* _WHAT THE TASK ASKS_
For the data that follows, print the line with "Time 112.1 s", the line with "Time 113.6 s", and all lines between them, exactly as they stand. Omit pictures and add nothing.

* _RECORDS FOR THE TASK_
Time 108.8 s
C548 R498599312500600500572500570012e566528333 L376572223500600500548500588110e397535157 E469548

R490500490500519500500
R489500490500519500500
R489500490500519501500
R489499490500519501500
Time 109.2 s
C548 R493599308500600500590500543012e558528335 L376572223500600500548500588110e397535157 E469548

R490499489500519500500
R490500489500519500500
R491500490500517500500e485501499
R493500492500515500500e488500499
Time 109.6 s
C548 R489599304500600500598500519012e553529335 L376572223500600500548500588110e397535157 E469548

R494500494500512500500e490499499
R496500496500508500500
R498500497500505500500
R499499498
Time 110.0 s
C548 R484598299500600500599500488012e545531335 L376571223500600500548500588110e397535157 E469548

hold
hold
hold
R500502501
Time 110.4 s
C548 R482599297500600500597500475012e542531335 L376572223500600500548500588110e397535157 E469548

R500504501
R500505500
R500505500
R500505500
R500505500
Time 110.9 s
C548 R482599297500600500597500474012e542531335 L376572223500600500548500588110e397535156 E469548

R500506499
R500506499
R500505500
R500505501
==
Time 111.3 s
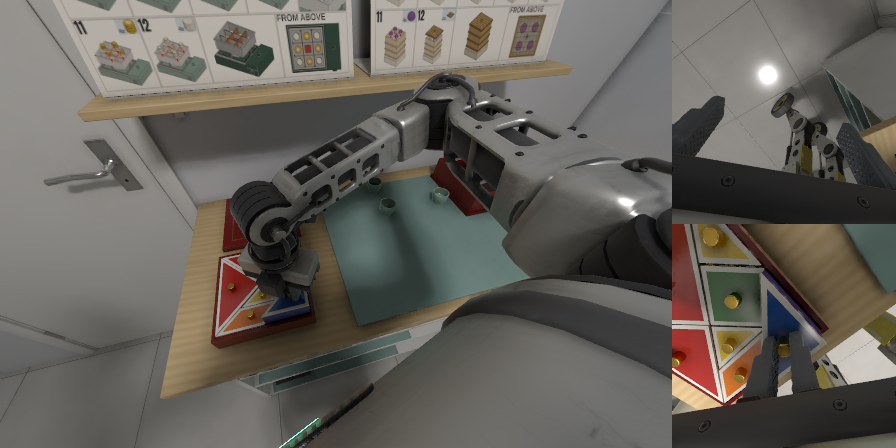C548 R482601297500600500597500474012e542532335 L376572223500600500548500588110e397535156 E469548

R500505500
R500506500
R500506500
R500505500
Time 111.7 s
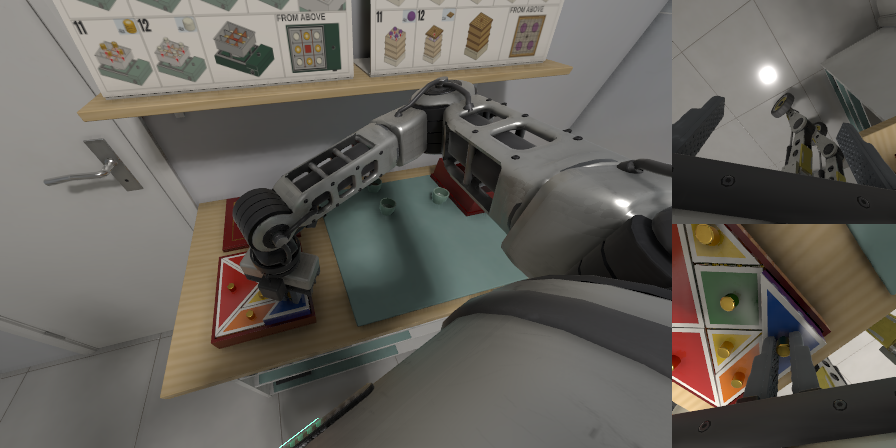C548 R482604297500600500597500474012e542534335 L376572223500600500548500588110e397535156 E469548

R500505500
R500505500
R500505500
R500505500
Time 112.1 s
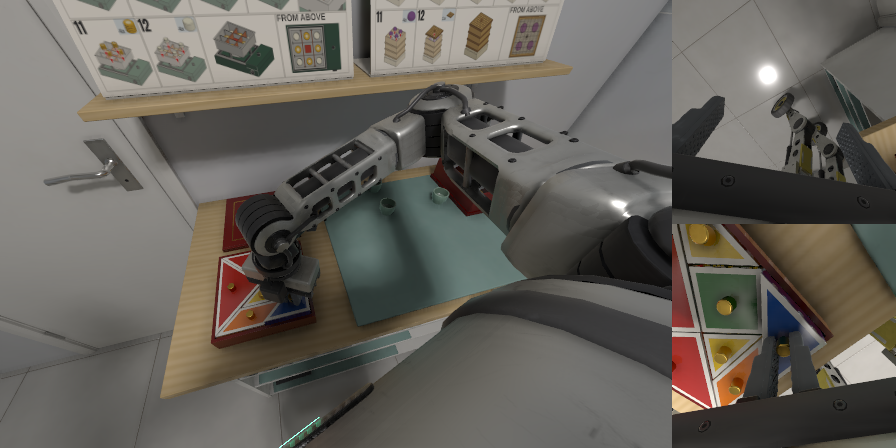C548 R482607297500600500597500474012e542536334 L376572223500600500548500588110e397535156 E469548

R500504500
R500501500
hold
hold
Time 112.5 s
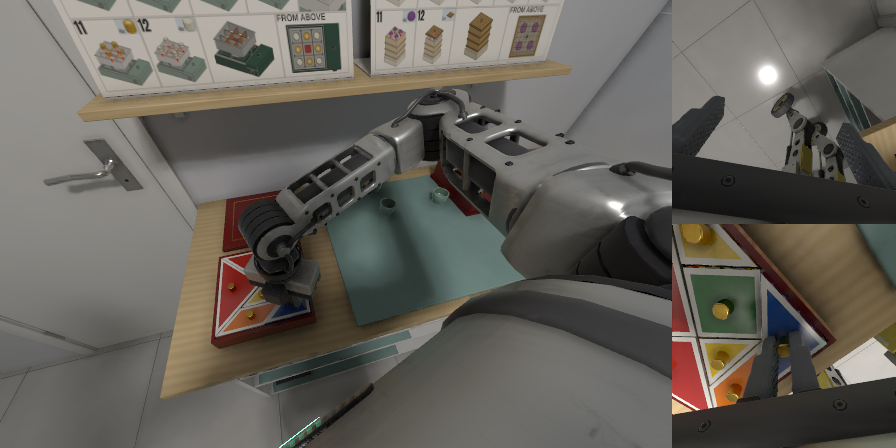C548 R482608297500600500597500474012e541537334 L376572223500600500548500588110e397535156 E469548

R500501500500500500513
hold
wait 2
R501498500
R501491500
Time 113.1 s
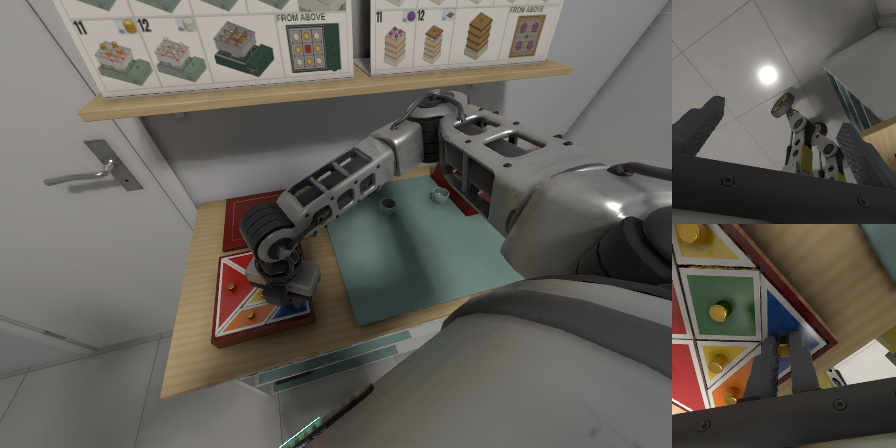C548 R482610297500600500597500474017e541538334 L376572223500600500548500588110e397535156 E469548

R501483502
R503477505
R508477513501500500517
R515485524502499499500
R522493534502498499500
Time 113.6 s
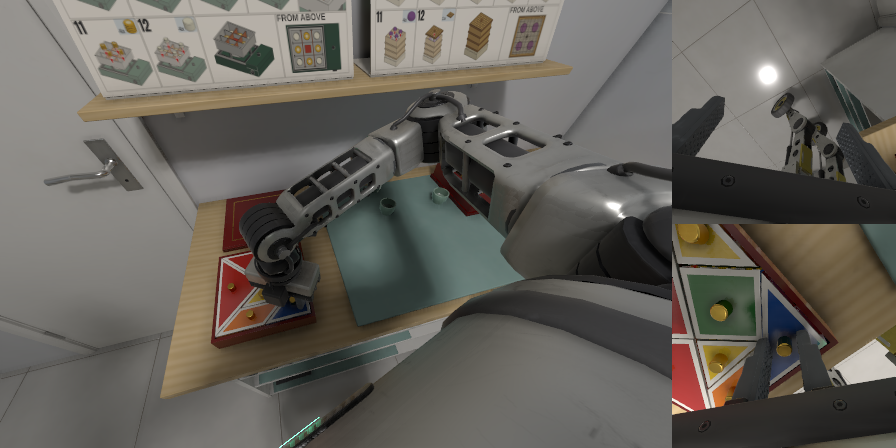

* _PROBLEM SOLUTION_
Time 112.1 s
C548 R482607297500600500597500474012e542536334 L376572223500600500548500588110e397535156 E469548

R500504500
R500501500
hold
hold
Time 112.5 s
C548 R482608297500600500597500474012e541537334 L376572223500600500548500588110e397535156 E469548

R500501500500500500513
hold
wait 2
R501498500
R501491500
Time 113.1 s
C548 R482610297500600500597500474017e541538334 L376572223500600500548500588110e397535156 E469548

R501483502
R503477505
R508477513501500500517
R515485524502499499500
R522493534502498499500
Time 113.6 s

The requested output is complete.